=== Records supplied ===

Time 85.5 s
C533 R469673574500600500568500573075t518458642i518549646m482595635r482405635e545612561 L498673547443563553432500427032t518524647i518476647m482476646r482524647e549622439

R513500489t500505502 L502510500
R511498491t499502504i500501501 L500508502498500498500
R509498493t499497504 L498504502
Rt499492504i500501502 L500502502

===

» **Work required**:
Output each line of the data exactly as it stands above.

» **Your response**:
Time 85.5 s
C533 R469673574500600500568500573075t518458642i518549646m482595635r482405635e545612561 L498673547443563553432500427032t518524647i518476647m482476646r482524647e549622439

R513500489t500505502 L502510500
R511498491t499502504i500501501 L500508502498500498500
R509498493t499497504 L498504502
Rt499492504i500501502 L500502502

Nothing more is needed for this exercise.